/* -*- C++ -*-

 *

 * lemon/concept/undir_graph_component.h - Part of LEMON, a generic

 * C++ optimization library

 *

 * Copyright (C) 2005 Egervary Jeno Kombinatorikus Optimalizalasi

 * Kutatocsoport (Egervary Research Group on Combinatorial Optimization,

 * EGRES).

 *

 * Permission to use, modify and distribute this software is granted

 * provided that this copyright notice appears in all copies. For

 * precise terms see the accompanying LICENSE file.

 *

 * This software is provided "AS IS" with no warranty of any kind,

 * express or implied, and with no claim as to its suitability for any

 * purpose.

 *

 */

///\ingroup graph_concepts

///\file

///\brief Undirected graphs and components of.
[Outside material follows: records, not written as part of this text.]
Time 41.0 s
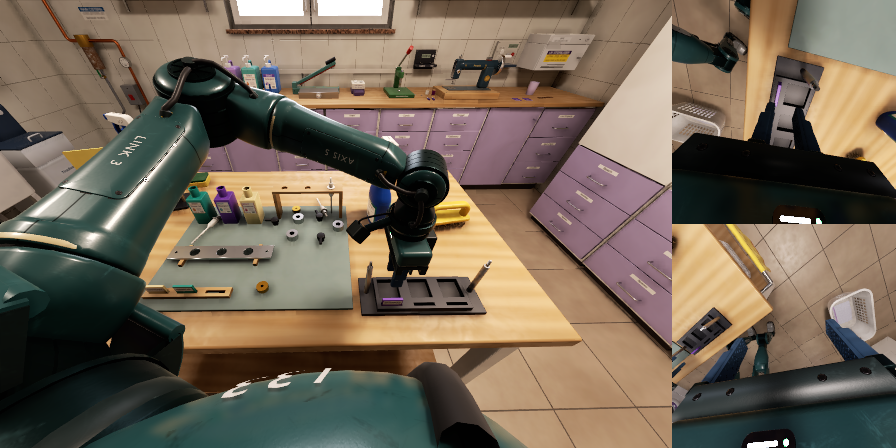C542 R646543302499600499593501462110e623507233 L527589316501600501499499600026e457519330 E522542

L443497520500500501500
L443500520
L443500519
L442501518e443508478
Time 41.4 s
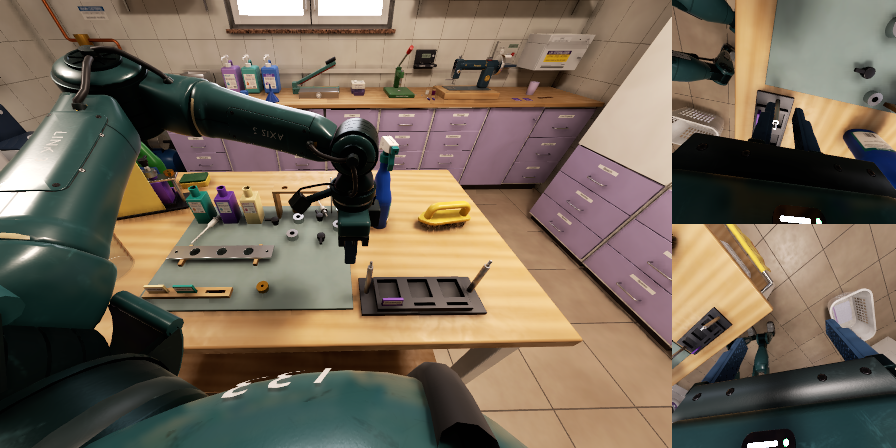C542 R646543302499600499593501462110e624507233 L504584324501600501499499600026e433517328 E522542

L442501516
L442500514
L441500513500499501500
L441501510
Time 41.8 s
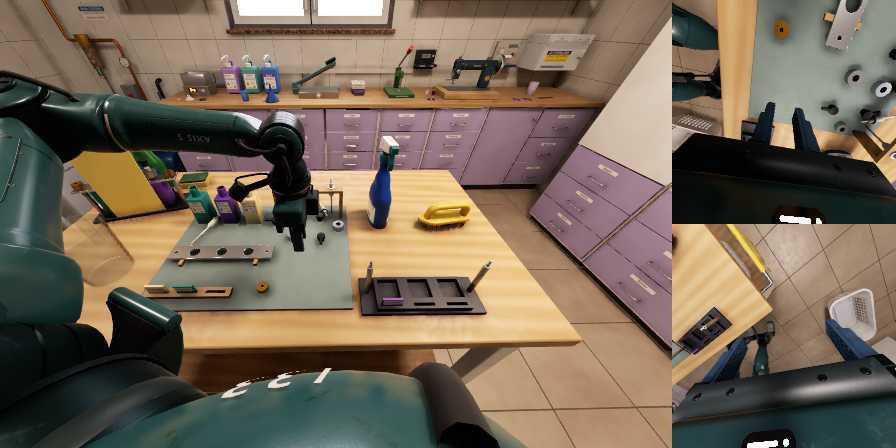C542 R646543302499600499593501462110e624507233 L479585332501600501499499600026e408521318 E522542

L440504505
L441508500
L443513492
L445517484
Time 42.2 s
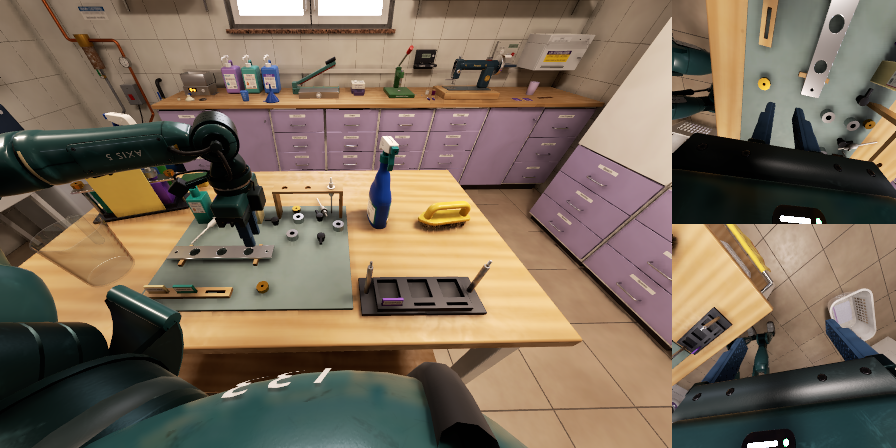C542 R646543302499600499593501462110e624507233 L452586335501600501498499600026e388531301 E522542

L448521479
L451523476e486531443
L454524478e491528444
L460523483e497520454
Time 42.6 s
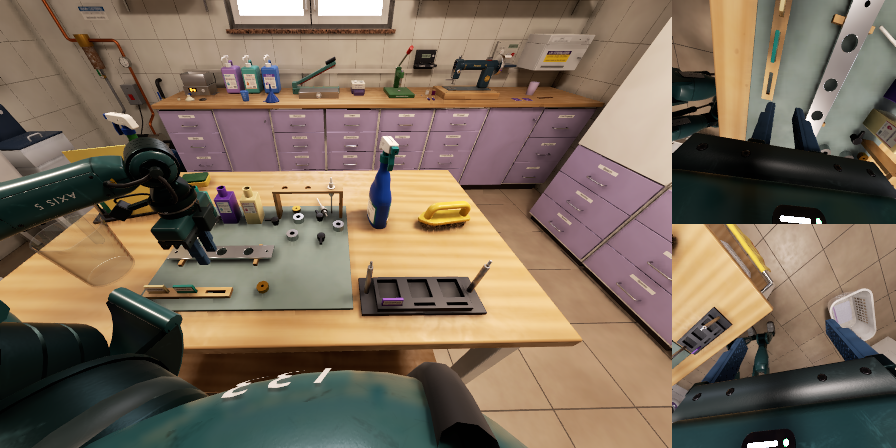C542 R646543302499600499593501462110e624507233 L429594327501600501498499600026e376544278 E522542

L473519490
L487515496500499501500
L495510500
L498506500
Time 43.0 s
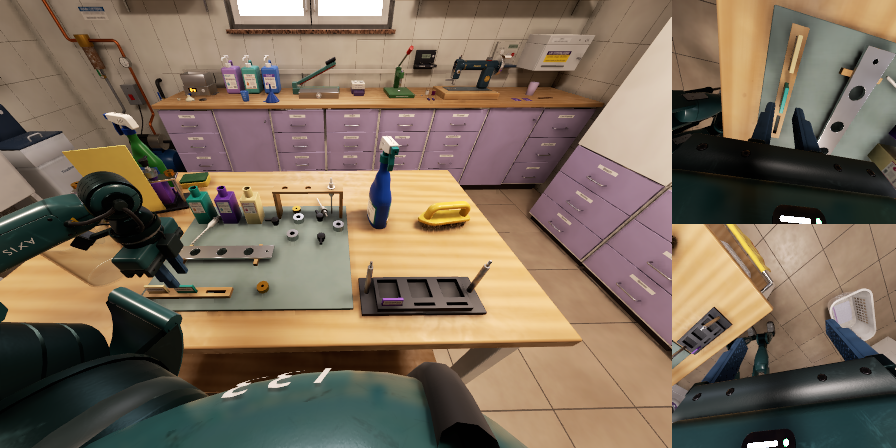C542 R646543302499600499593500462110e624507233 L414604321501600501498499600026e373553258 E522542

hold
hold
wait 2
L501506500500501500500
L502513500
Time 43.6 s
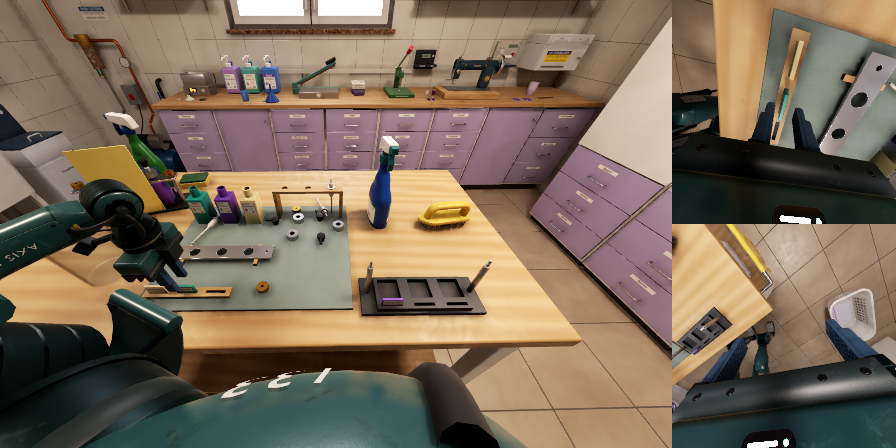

#ifndef LEMON_CONCEPT_UNDIR_GRAPH_H

#define LEMON_CONCEPT_UNDIR_GRAPH_H

#include <lemon/concept/graph_component.h>

#include <lemon/concept/graph.h>

#include <lemon/utility.h>

namespace lemon {

  namespace concept {

    /// Skeleton class which describes an edge with direction in \ref

    /// UndirGraph "undirected graph".

    template <typename UndirGraph>

    class UndirGraphEdge : public UndirGraph::UndirEdge {

      typedef typename UndirGraph::UndirEdge UndirEdge;

      typedef typename UndirGraph::Node Node;

    public:

      /// \e

      UndirGraphEdge() {}

      /// \e

      UndirGraphEdge(const UndirGraphEdge& e) : UndirGraph::UndirEdge(e) {}

      /// \e

      UndirGraphEdge(Invalid) {}

      /// \brief Directed edge from undirected edge and a source node.

      ///

      /// Constructs a directed edge from undirected edge and a source node.

      ///

      /// \note You have to specify the graph for this constructor.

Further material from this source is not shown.